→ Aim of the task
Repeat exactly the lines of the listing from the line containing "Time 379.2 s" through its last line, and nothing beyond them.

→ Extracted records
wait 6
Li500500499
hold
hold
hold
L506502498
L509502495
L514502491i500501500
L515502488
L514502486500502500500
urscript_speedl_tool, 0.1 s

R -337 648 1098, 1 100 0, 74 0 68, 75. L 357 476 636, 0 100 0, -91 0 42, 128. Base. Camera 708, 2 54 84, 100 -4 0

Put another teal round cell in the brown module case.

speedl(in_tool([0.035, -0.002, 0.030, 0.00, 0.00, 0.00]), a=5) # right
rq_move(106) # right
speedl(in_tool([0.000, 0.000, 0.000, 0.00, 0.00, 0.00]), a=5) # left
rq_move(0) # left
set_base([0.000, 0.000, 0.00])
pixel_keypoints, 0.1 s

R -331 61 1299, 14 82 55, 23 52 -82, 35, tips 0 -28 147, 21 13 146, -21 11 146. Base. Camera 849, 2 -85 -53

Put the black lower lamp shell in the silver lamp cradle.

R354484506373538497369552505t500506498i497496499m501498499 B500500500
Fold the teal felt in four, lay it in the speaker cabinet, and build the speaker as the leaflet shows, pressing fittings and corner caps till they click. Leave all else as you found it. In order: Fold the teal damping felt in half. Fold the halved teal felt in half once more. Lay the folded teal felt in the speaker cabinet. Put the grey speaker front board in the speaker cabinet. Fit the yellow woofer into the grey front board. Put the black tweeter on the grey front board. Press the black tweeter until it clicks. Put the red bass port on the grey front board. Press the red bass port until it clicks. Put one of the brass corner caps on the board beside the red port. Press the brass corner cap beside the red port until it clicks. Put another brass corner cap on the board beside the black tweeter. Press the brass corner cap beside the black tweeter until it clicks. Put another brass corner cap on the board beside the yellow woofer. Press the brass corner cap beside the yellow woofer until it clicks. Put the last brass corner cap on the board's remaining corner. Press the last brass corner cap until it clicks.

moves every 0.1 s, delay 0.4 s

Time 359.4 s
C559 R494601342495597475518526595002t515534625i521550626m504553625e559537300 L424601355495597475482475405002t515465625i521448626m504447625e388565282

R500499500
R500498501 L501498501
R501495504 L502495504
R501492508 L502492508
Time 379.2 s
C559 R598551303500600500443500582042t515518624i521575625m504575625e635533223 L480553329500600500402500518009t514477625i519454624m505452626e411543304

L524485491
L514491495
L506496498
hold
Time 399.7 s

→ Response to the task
Time 379.2 s
C559 R598551303500600500443500582042t515518624i521575625m504575625e635533223 L480553329500600500402500518009t514477625i519454624m505452626e411543304

L524485491
L514491495
L506496498
hold
Time 399.7 s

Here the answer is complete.